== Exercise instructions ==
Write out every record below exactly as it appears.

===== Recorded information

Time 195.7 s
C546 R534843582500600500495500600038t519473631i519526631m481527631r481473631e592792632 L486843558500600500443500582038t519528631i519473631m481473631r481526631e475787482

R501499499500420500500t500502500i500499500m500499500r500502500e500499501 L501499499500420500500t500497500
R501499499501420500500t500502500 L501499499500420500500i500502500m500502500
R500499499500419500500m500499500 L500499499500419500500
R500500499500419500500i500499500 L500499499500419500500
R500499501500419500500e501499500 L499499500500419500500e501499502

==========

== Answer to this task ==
Time 195.7 s
C546 R534843582500600500495500600038t519473631i519526631m481527631r481473631e592792632 L486843558500600500443500582038t519528631i519473631m481473631r481526631e475787482

R501499499500420500500t500502500i500499500m500499500r500502500e500499501 L501499499500420500500t500497500
R501499499501420500500t500502500 L501499499500420500500i500502500m500502500
R500499499500419500500m500499500 L500499499500419500500
R500500499500419500500i500499500 L500499499500419500500
R500499501500419500500e501499500 L499499500500419500500e501499502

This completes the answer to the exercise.